The following functions basically split a list of numbers in the following way:
{0, 1, 2, 3, 4, 5, 6, 7}
into
{0, 2, 4, 6, 1, 3, 5, 7}
It takes values at odd indices (in this example represented by odd numbers),
and places them in the upper half of the array. Even indexed values are
consequently moved to the beginning half. At then end, they are also ordered in
the initial ordering, except split by the even/oddness of their index.

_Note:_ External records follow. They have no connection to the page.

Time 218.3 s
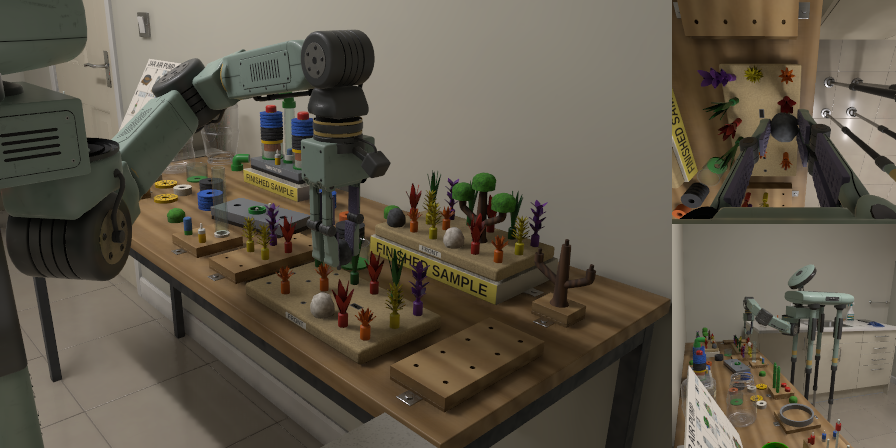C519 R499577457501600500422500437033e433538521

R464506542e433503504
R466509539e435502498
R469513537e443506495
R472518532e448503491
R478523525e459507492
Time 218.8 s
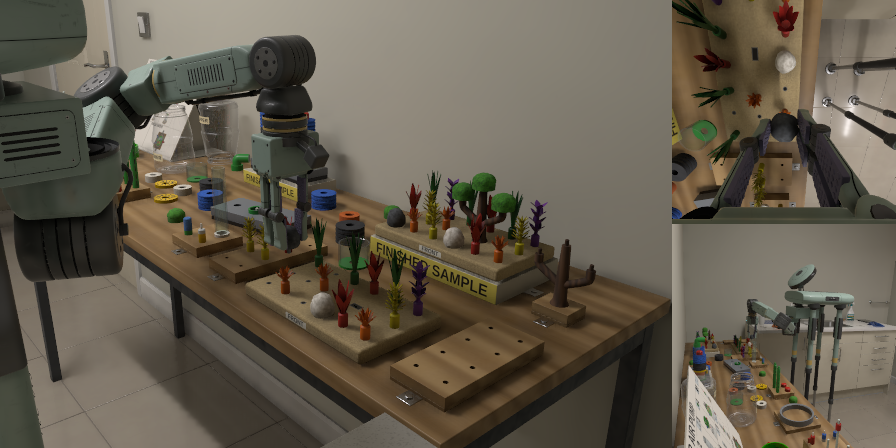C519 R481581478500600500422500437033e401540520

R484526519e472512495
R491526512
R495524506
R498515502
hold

This was the initial function:
*/
void split(double *vals, int length){
int start = 1;
int end = length-1;
while (start < end) {
int i;
double tmp;
for (i = start; i < end; i = i + 2) {
tmp = vals[i];
vals[i] = vals[i+1];
vals[i+1] = tmp;
}
start = start + 1;
end = end - 1;
}
}
/*
It runs in O(n^2) time. For example, with a data set that had a length
of 2^16, it took around 3.39 seconds to apply the function.
I replaced it with this:
*/
void split(double *vals, int length){
int half = length / 2;
// Split even and odd
for(int i = 0; i < (half / 2); ++i){
int even = i * 2;
int odd = even + 1;
double t = vals[odd];
vals[odd] = vals[half + even];
vals[half + even] = t;
}
// Now recurse on each half
if(half >= 4){
liftSplit(vals, half);
liftSplit(vals + half, half);
}
}
/*
Basically, it gets halfway to the right answer, then does the same set
of operations on each half of the list, and so on and so on. The complexity
for this function is O(n), which is much better. This version of the
function takes 0.004 seconds to do the same work as the previous function.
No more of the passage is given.